= Johannes Hendrik Thiel =

Johannes Hendrik Thiel (27 January 1896 in Amsterdam - 19 May 1974 in Utrecht) was a Dutch classical philologist and ancient historian.

== Life ==
Thiel's parents, the lawyer Jan Hendrik Thiel, and Thiska, née Wehrbein, moved to Haarlem in 1903, where Johannes Hendrik Thiel attended grammar school. In 1914, he began studying classical philology at the University of Amsterdam. The experience of the First World War awakened his interest in history. His academic teacher was the ancient historian Ursul Philip Boissevain. This was followed in 1920/21 by a year of study in Berlin under the Greek scholar Ulrich von Wilamowitz-Moellendorf and the historian Eduard Meyer.

On 31 May 1922, he completed his doctorate under Boissevain with a thesis on Xenophon; his expectations of being appointed Boissevain's successor were not fulfilled. In the summer of 1922, after his marriage, he became a teacher of ancient languages at his former grammar school in Haarlem. From 1927, he was assistant to the classical archaeologist and ancient historian Alexander Willem Byvanck as a private lecturer in ancient history at Leiden University, and became an associate professor in 1930. In 1938 he became a member of the Royal Netherlands Academy of Sciences.

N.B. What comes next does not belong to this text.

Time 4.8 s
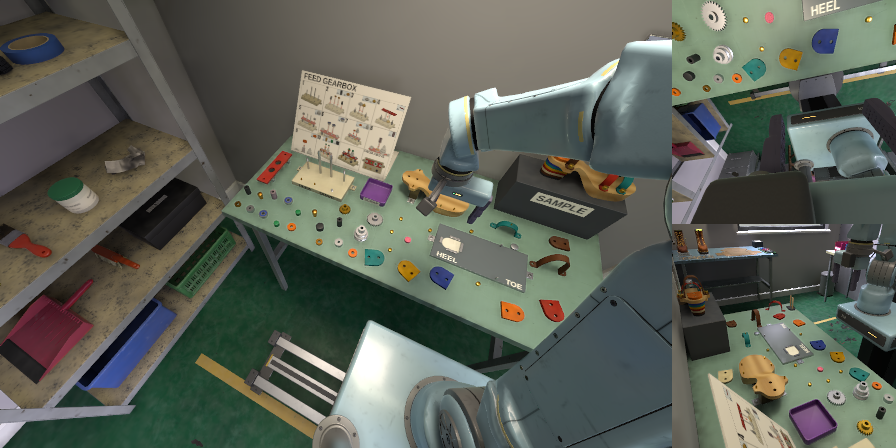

During the German occupation, he resigned like many other Dutch professors after the bomb explosion in Leiden (1942). After his release, he was temporarily imprisoned and had to be careful afterwards. In his free time, Thiel turned to a new subject, ancient naval history. In 1946, Thiel was appointed to the Chair of Ancient History at the University of Utrecht, succeeding Hendrik Bolkestein. The almost 50-year-old gave a programmatic inaugural speech on the independence of Classical Archaeology and Classical Studies. He became emeritus professor in 1964.

== Teaching ==
In the first phase of his academic work, Thiel focussed on ancient Greek legal sources. Later, he focussed on ancient biographies, especially the lives of Roman emperors. The third phase of his academic work was dedicated to Roman naval history. Two parts of his incomplete main work were published: Studies on the history of Roman sea-power in republican times (1946) and A history of Roman sea-power before the second Punic war (1954).

== Personality ==
Thiel was very shy and, even after 40 years of teaching, he still found it difficult to enter the lecture theatre every time. He set high standards for himself and his fellow human beings and could quickly become angry at signs of laziness, but without hatred. For him, conviction, commitment and personality were central characteristics of the historian or scientist. He therefore saw the scientist as a lone actor; he did not believe in teamwork.

Despite his personal distance from his contemporaries, he was extremely popular and respected by secondary school pupils and college students, who, according to his obituary, were almost ‘lyrical’ about his way of lecturing. In the early 1960s, fellow historians may have turned up their noses at his statement that if he had lived in Julius Caesar's time, he would have joined his murderers ‘to give him his due’ - but this won him the respect and affection of the students.